When you make yourself available to the power of God’s breath, you have no more control over where it blows, or when it blows, than Dorothy did. There will be times when we too will feel spun around and disoriented. There will be times when we’ll scratch our head and say to ourself, “I’m not in Kansas anymore.” But also, like Dorothy, we’ll be surrounded by the amazing gifts of God’s ruah in the world, and slowly discover that God’s spirit was right there all the time, it was always right there. All we needed was the desire and the guts to try.
Megan Castellan had taken college students to San Francisco to attend a conference for Episcopal college ministries, and were attending an interfaith remembrance for Archbishop Oscar Romero at Grace Cathedral. On the dais was a local Hindu monk, speaking in a thoughtful, even lilt. “Last week, I received this box of bullets,” he mused. Fantastic, Megan thought, inwardly cringing. It’s a death threat. Some loony fundamentalist sent this nice guy a box of bullets to scare him.
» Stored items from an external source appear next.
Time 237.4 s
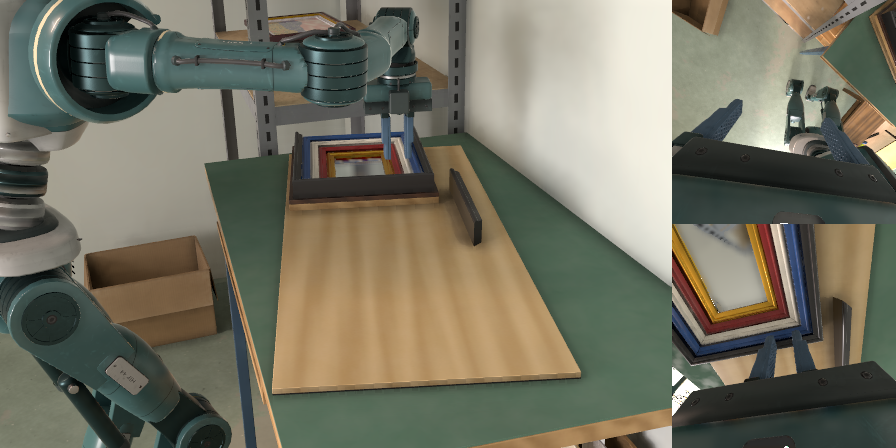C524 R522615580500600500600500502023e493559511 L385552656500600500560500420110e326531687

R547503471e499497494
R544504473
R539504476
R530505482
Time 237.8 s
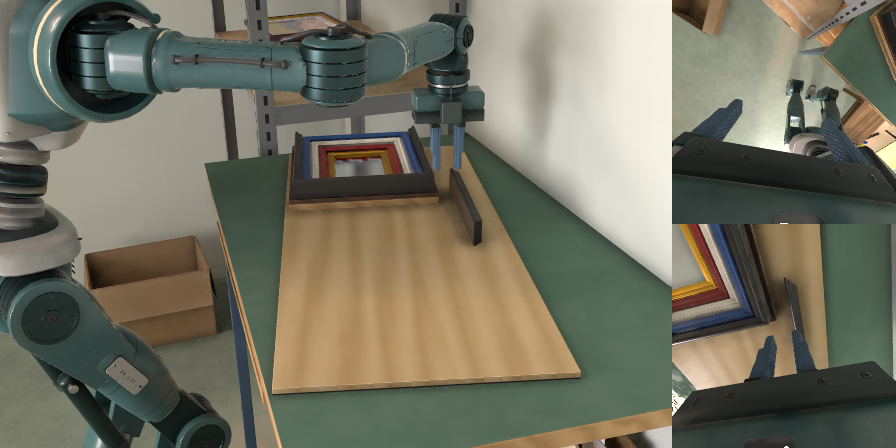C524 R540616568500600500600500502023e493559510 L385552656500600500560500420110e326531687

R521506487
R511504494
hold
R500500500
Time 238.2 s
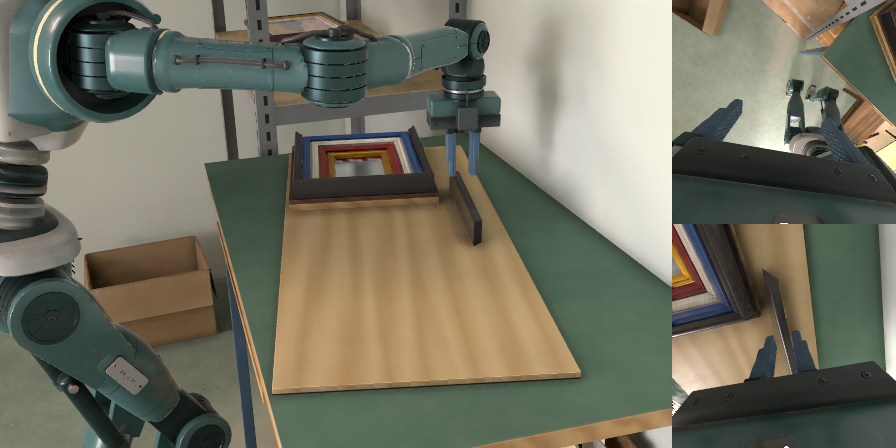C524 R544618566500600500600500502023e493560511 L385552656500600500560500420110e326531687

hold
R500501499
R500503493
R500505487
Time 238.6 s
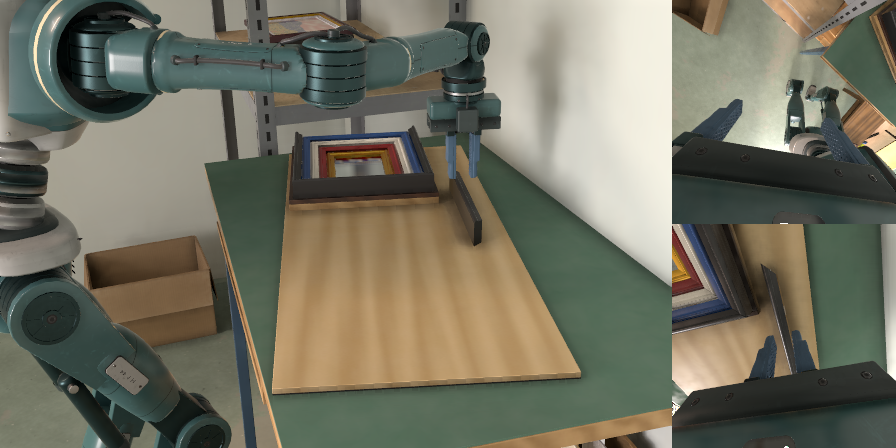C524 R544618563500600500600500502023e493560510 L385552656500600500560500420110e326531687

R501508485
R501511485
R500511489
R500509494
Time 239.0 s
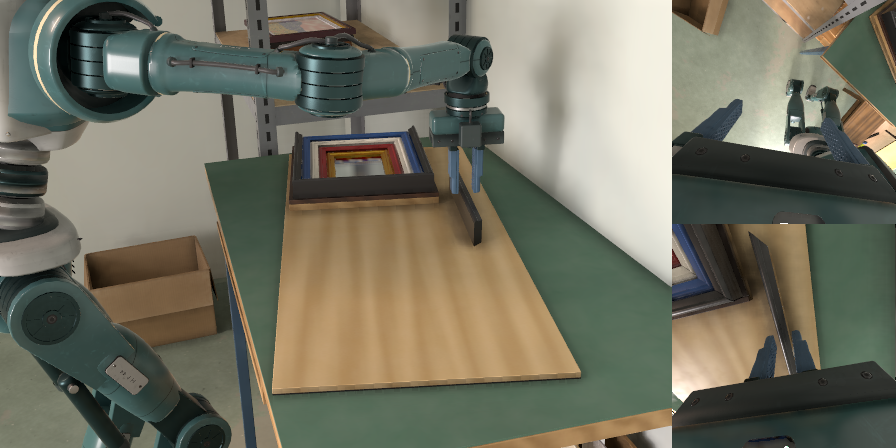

As she carried on a cynical monologue in her head, about the awfulness of humanity, the monk explained calmly that he had canvassed his neighbors, and figured out that the bullet box was, in fact, a mis-delivery. It had been intended for his downstairs neighbor–a federal agent of some variety. “But he had already received a replacement, so I thought, ‘What can I do with these? What would bring peace, what would resurrect these weapons?’”
He held up a bowl filled with golden pebbles. “So I melted them down, and I made them into prayer beads. Because, I thought, you would like to have them. So take one, please, everyone. And we can bring some resurrection together.”
Megan continues: I still have mine. It lives in my jacket pocket, and reminds me that resurrection isn’t just a singular act, a once-and-boom! event. It’s a repeated, habitual transformational remaking of the world we participate in.
Take some time of silent reflection this week to consider ourselves, to look inside, and to answer some questions. How am I being raised up by the raising up of Jesus? From what particular death am I being set free? What message of peace does the risen Jesus speak to me? What commission does he give me? What new life does he impart that leaves me who I am yet different?
Each of us will have our own answers to questions like these.
Give some time to this reflection, and give thanks that Jesus is not alone in his resurrection, but that we are raised with him from death to life. Amen.